それは珍しいことだった。私には友人らしい友人はいない。一人が好きというより、一人でいることが気にならなかったし、別段クラスメイトに嫌われていたわけでもなかったから、相手を必要とする授業でペアが見つからずに困ることもなかった。
私の周りにはいつも誰かがいる。だから、寂しいなんてことはない。その代わり、私に関わろうとする人もいない。
言うなれば、街にいる通行人。高校生活における私の立場はそのようなものだろう。だから、妙な騒動とはこの三年間、無縁に過ごしてきた。
「ねぇ、佐鳥さん。隣のクラスの安原くんが、佐鳥さんが俺に告白してきたって、みんなに言い振らしてるらしいよ。本当なの?」
名前も知らないクラスメイトの女子は、驚くようなことを私に言った。

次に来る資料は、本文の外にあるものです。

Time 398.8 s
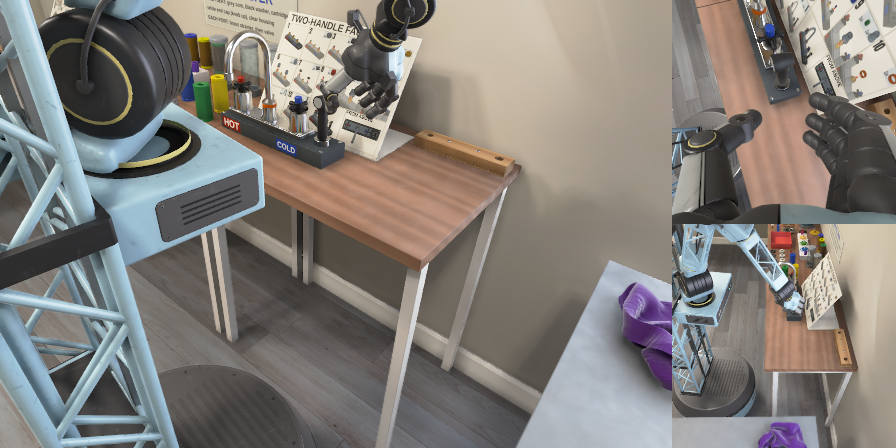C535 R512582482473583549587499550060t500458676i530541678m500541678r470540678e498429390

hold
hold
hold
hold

わずかに私も目を見開いたのだろう。彼女は、やっぱりね、と首をすくめる。
何がやっぱりなのだろう。私が安原という男子に好意がないと気づいていた、ということだろうか。
「佐鳥さんが安原くんを相手にするわけないよね? 佐鳥さんは佐鳥姫だもん。同級生の男子なんて興味ないよね」
返す言葉が見つからなくて、私は無言でいた。
私が佐鳥姫と呼ばれていることは知っていた。それを不快に思ったことはないが、その響きがなぜだか特別視を匂わせるから戸惑っている。
生い立ちを誰にも話したことがないのに、クラスメイトは勝手なイメージを先行させて、私という人物を創造してしまっている。
「だって佐鳥さん、すごい美人だもん。本当に同い年? ってぐらい落ち着いてるし。恋愛に興味なんてなさそう。ううん、あっても同級生の男子じゃ、物足りないよねー」
クラスメイトの女子は悪気なくそう言う。
そんなことはない。否定しようとしたがやめた。私の恋心は過去のもので、今は好きな人などいないのだから。
「ところで、安原くんって誰?」
それを知らないことには話にならないと、そう切り出すと、クラスメイトの女子は目をまん丸にしてお腹を抱えて笑い出した。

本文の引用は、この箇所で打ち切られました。